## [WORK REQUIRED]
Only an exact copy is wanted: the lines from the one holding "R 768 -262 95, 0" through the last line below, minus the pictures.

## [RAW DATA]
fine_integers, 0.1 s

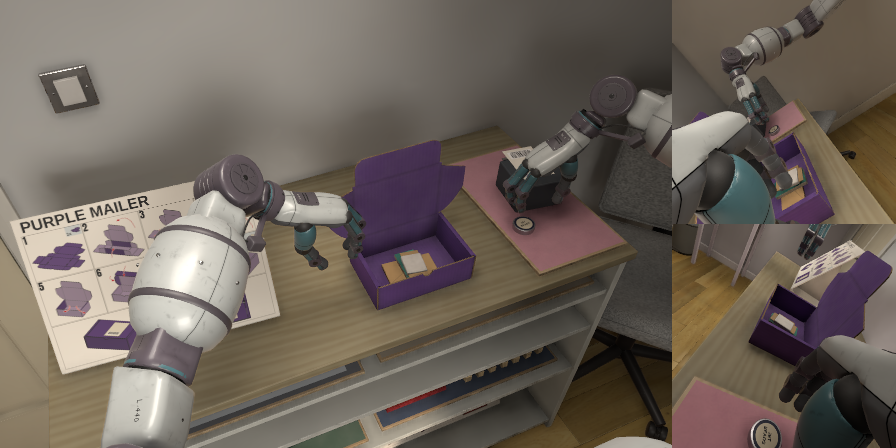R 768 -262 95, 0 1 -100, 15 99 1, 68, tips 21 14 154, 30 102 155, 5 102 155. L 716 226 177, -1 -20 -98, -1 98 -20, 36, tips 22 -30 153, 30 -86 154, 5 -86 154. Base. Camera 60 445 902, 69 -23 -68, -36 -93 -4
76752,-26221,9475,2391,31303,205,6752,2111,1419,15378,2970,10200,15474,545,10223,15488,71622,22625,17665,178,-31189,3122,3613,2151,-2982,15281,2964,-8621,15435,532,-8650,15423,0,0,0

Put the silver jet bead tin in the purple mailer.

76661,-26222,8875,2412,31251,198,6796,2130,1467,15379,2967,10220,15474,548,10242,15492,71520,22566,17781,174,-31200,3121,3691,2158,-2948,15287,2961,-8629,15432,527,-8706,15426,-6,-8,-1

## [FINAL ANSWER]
R 768 -262 95, 0 1 -100, 15 99 1, 68, tips 21 14 154, 30 102 155, 5 102 155. L 716 226 177, -1 -20 -98, -1 98 -20, 36, tips 22 -30 153, 30 -86 154, 5 -86 154. Base. Camera 60 445 902, 69 -23 -68, -36 -93 -4
76752,-26221,9475,2391,31303,205,6752,2111,1419,15378,2970,10200,15474,545,10223,15488,71622,22625,17665,178,-31189,3122,3613,2151,-2982,15281,2964,-8621,15435,532,-8650,15423,0,0,0

Put the silver jet bead tin in the purple mailer.

76661,-26222,8875,2412,31251,198,6796,2130,1467,15379,2967,10220,15474,548,10242,15492,71520,22566,17781,174,-31200,3121,3691,2158,-2948,15287,2961,-8629,15432,527,-8706,15426,-6,-8,-1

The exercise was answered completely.